Sunshine Act will have repercussions for medical device manufacturers

Sunshine Act will have repercussions for medical device manufacturers

With the passage of the Sunshine Act, everyone in the healthcare sector now faces tougher rules regarding what financial details they report to the federal government. Everyone, from the corporations selling prescription drugs to the scientists in research labs, is affected. But one group in particular will really have to change its ways: medical device manufacturers.

The Sunshine Act includes significant obligations for device makers and their affiliates, according to Smith, Gambrell and Russell. All companies providing products to federal health programs, including Medicare and Medicaid, must report payments made to physicians and teaching hospitals. These companies must begin collecting relevant data on August 1 and reporting it no later than March 31, 2014. There are exceptions, but not many - most notably, manufacturers who made less than 10 percent of total gross revenue from covered products only need to report revenues from those products, not all of their overall expense reports.

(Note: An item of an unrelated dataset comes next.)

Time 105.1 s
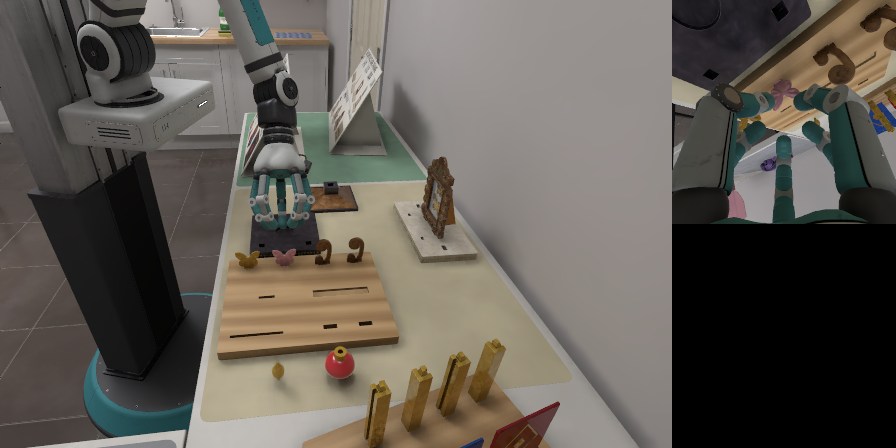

The release of the Sunshine Act's final regulations comes after a 13-month delay, according to Forbes - the Centers for Medicare and Medicaid Services initially announced their proposal in December 2011, but hundreds of comments from interested parties flooded in during early 2012, making for a long "comment period" to sort out everyone's concerns.

Now that the act is finally a reality, device manufacturers across America will need to adjust. There will be more transparency now than ever.